Djokovic había tenido una bola de break en el primer juego del quinto set para confirmar la tendencia del cuarto. Cosió el punto de forma perfecta para matarlo cuando debía, peloteo de intensidad en el que llevó la iniciativa, y enfrente se encontró un muro de piernas que lo devolvía todo entre los “oooooooh” del público hasta hacer un medio globo que Djokovic, con el brazo encogido, decidió no matar; prefirió hacer una derecha blanda que se quedó en la red. Después del castigo físico y mental que supone pegarle a la bola sin descanso, tener ganado el punto y perderlo con un error no forzado, ¿qué tenía que hacer Alcaraz? Una dejada. Una dejada que exigiese fe en llegar a la otra esquina y piernas para conseguirlo: Djokovic ni lo intentó. Y el punto siguiente de break, desde esa frontera, exigía hundir el clavo con el palo de un hacha en el ataúd del serbio: derecha ganadora paralela acompañada de un rugido. Puro veneno que arruinó la cabeza del número dos del mundo.
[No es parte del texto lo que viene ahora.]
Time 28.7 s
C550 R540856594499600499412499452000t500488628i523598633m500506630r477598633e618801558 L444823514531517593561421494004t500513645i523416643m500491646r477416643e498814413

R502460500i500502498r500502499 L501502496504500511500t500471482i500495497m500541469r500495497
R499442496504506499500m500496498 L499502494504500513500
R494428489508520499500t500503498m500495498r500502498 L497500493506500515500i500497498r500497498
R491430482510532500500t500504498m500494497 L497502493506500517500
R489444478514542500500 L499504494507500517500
Alcaraz tiró varias veces a Djokovic, literalmente. Echó al suelo al hombre de goma que decidió en la hierba de Wimbledon llegar a las bolas terribles de Alcaraz deslizándose, casi bailando. Llegó a devolver algunas casi haciendo un espagat. Cómo no iba a ser un partidazo. Cómo no iban a llegar al quinto set semejantes fuerzas de la naturaleza dirimiendo un título tan impresionante como este, en un escenario bárbaro, con Brad Pitt en la grada mandando a tomar viento la dieta de sex-symbol comiendo patatas fritas en plan “a la mierda todo, qué están viendo estos ojazos”.
En el límite, en una frontera imposible, peleando, gesticulando y gritando como un animal salvaje que ve cómo el más joven de la manada, cerebral y frío, asalta su jerarquía y amenaza su territorio, Djokovic llegó al momento decisivo con un servicio abajo, el servicio que tenía Alcaraz para ganar su primer Wimbledon. Stefan Zweig cuenta cómo Fouché clausuró la Revolución francesa con una vuelta de llave en el club de los jacobinos, un gesto sencillo y limpio; Alcaraz, con un globo primero y una volea después en el último juego. Así se cierran y se abren épocas. Pura diversión, pura fiesta, nada de potencia hasta el punto final, una derecha cruzada que se le clavó a Djokovic en la raqueta. Acabó Alcaraz en ese juego pasándolo bien y jugando con su rival, a la manera de un niño que pone el pie en el estribo de la historia, y se sube a ella.